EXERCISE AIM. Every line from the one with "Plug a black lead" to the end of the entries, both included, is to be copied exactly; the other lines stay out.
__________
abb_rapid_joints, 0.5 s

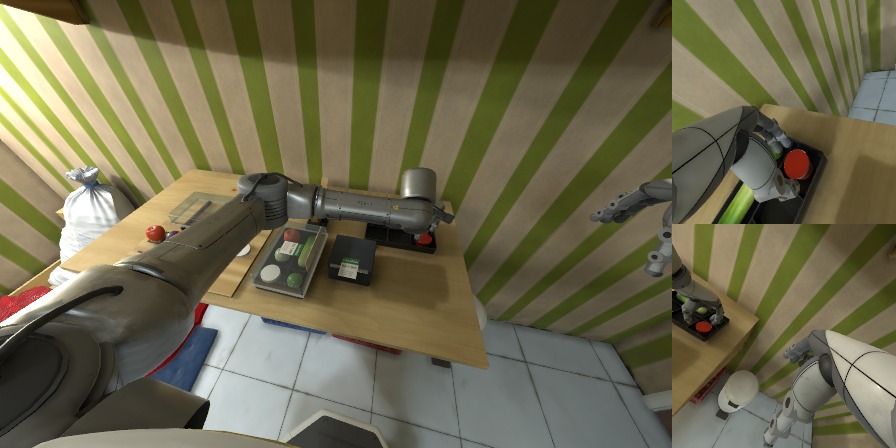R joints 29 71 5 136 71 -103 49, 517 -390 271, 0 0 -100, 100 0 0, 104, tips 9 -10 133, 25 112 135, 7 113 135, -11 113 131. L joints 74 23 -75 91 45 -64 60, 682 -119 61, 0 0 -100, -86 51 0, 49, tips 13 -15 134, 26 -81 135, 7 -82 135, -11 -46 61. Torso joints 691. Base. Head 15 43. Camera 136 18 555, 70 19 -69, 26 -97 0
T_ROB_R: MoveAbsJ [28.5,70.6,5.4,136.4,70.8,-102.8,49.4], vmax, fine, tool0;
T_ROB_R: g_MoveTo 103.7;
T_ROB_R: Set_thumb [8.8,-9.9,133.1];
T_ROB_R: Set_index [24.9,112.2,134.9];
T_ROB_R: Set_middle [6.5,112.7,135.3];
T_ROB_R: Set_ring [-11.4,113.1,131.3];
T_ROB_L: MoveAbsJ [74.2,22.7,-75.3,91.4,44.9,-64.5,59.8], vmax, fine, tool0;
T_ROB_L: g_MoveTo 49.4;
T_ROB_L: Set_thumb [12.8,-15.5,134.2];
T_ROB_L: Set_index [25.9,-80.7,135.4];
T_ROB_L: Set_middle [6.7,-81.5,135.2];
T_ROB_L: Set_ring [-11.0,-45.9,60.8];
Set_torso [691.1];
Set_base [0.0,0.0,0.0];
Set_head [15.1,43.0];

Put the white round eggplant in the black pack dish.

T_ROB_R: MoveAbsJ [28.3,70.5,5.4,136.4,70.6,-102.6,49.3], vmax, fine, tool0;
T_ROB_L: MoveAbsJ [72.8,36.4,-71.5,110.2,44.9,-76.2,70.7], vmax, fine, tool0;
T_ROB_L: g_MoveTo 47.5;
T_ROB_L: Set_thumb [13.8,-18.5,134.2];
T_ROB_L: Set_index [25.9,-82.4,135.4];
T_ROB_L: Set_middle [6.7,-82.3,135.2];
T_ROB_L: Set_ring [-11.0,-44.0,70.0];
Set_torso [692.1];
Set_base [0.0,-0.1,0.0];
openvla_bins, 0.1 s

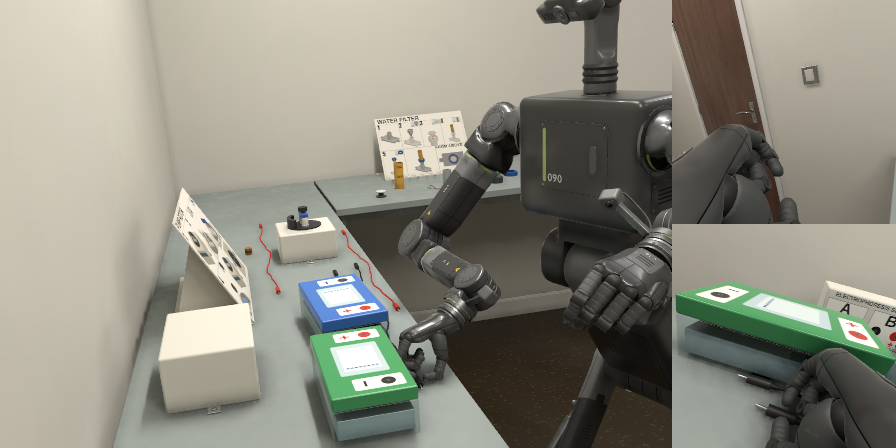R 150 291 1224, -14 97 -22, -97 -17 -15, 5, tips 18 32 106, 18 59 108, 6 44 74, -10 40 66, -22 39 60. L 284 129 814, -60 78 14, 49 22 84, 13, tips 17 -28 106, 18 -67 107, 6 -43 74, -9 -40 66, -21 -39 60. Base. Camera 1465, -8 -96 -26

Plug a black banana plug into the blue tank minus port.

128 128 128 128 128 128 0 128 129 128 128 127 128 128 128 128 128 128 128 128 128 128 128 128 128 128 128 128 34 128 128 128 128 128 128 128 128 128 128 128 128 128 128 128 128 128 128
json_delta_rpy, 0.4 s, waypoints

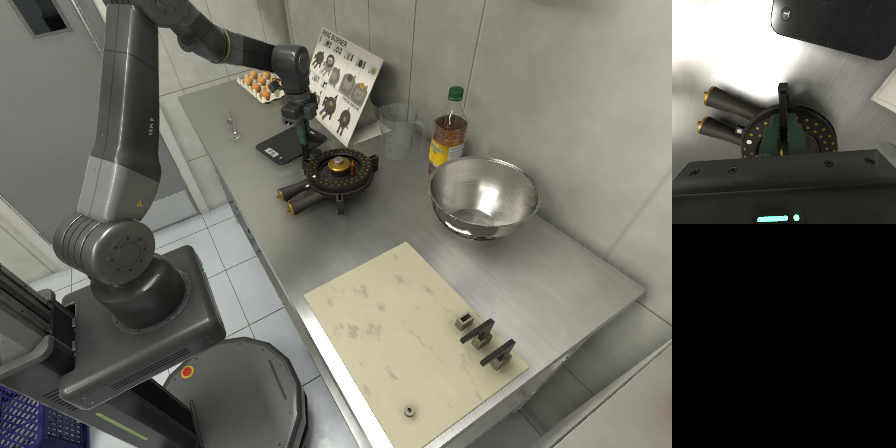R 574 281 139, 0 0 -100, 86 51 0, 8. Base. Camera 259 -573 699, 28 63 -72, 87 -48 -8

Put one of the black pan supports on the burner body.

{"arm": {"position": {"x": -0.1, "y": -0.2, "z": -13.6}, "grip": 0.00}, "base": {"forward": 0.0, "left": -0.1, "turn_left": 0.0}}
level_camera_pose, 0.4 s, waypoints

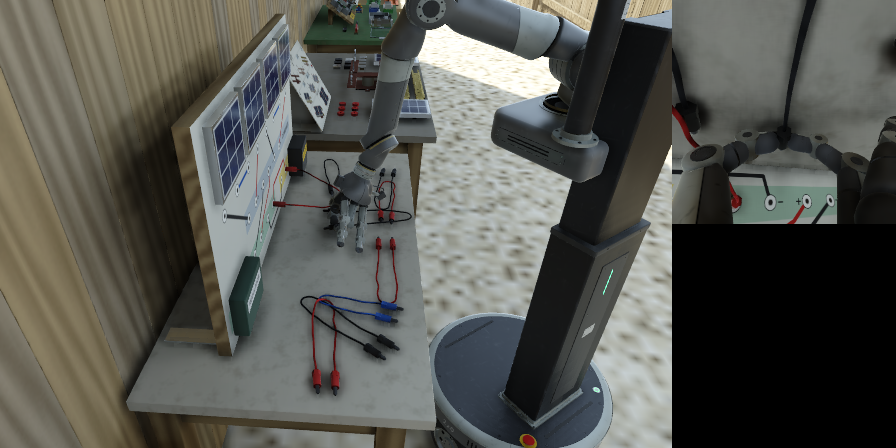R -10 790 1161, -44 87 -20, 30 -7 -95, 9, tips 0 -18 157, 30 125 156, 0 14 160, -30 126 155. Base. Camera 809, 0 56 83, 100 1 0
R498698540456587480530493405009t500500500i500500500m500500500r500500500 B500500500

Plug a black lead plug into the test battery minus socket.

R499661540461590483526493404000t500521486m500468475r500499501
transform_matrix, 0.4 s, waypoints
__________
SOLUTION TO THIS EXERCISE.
Plug a black lead plug into the test battery minus socket.

R499661540461590483526493404000t500521486m500468475r500499501
transform_matrix, 0.4 s, waypoints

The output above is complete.